Ingredients alone are not a direct indicator of taste or quality, especially for a college student. And if you’ve ever had Late Night, you aren’t one to judge leftover meals too harshly. Chips and packaged cheese may not impress a Michelin star chef, but for Danielle Rinaldi, MCAS ‘21, that’s the basis for all she needs. Running low on food is not uncommon for her or any of her roommates. After waiting almost two weeks to go grocery shopping, it’s a game time decision as to what she can create. Naturally, she channels her memories of Lunchables to create what is now trademarked as “Garbage Nachos.” Takis, plain grape tomatoes, avocados...anything and everything left in her pantry will work. At this point,

taste and quality are simply a matter of quenching hunger. For Danielle, as long as she has chips and cheese, it’s a go. Five stars for this creation.

A scarce pantry becomes a canvas for creativity, bringing ingredients together that simply shouldn’t work, but somehow, they do. Standing in the middle of her nearly desolate kitchen, Mary Santalla, MCAS ‘22, reimagines stir fry. If she can’t afford an order from her favorite Asian take-out and has no time for groceries, she has to think outside the box. With a couple drops of soy sauce, the last packet of ramen, crunchy peanut butter from last semester, some rice, and leftover frozen broccoli, Thai Peanut Stir Fry is served. This unlikely combination plus a little imagination evokes memories of her favorite type of cuisine.
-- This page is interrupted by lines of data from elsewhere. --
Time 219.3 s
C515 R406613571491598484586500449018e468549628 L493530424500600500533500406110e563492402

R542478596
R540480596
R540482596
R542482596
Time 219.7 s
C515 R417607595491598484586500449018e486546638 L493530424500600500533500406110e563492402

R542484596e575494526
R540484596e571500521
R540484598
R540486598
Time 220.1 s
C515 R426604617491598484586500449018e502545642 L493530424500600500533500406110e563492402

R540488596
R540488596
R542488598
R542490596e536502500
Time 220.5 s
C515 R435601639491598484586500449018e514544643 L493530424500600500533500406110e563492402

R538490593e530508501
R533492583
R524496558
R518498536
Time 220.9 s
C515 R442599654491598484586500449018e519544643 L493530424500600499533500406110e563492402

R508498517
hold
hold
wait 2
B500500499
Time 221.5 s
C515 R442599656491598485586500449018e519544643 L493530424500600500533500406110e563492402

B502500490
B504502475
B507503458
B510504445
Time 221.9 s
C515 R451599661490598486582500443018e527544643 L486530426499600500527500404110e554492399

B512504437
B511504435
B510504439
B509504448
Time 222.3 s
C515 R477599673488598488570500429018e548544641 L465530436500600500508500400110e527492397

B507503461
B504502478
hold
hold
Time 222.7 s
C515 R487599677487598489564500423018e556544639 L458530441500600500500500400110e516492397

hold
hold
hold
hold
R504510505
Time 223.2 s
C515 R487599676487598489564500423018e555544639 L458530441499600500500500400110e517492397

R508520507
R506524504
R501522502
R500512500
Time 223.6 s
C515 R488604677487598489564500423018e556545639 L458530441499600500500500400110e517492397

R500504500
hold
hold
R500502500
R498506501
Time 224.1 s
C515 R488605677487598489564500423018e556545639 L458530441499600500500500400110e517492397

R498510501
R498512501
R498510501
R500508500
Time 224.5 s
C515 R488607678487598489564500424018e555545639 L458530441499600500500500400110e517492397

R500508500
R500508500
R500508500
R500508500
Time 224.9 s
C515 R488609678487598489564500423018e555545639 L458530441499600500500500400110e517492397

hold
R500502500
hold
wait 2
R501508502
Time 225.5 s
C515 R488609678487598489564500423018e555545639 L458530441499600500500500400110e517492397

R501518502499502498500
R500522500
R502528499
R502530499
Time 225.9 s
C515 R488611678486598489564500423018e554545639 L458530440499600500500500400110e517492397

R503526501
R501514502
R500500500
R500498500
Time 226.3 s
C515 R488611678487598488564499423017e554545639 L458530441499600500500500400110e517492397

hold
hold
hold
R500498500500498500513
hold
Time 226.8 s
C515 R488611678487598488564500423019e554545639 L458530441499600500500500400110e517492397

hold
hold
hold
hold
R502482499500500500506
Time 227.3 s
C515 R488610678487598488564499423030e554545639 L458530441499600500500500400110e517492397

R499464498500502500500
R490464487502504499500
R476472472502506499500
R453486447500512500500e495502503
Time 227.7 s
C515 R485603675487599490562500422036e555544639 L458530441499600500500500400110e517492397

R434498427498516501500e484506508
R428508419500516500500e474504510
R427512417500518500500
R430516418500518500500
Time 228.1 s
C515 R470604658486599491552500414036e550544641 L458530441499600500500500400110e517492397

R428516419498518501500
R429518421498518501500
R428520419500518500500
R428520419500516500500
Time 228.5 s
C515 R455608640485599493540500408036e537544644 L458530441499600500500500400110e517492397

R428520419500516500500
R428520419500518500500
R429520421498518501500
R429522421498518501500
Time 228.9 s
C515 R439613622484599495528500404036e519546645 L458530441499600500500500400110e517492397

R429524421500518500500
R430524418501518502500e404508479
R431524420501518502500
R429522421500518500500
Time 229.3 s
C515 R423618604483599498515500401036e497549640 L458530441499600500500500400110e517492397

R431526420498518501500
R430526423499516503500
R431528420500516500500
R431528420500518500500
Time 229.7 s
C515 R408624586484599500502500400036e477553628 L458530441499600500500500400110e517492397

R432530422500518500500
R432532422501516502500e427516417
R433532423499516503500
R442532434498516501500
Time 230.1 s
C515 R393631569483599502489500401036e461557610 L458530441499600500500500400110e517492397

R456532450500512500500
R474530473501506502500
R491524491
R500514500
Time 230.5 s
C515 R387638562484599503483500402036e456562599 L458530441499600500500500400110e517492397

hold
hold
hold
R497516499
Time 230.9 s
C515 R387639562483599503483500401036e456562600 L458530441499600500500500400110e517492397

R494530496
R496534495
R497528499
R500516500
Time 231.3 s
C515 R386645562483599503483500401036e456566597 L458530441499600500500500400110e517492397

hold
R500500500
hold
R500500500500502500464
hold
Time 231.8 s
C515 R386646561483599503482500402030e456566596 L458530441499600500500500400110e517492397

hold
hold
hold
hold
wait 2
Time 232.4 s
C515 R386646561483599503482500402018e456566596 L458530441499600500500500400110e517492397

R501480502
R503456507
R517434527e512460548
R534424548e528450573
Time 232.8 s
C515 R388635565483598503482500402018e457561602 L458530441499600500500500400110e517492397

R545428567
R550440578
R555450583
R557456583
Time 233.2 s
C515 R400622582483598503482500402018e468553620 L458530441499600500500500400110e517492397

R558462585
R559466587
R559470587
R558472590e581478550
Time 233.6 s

She is one of many students that have mastered the art of creating a meal out of a random assortment of ingredients.

In all of its uncertainties and flaws, a mystery basket meal delivers a limitless freedom for imagination. Just like students can major in Economics and Philosophy, they are free to combine ingredients, creating an unplanned meal. Because when you’re a hungry student, you aren’t looking to win an episode of Chopped or make an elaborate meal you saw on Instagram. You’re looking for sustenance—just enough until the next trek to the grocery store. Sure you could ask that freshman from your Appa group to swipe for your meal, but where is the fun in that? So, you work with what you have and who knows? You might just surprise yourself.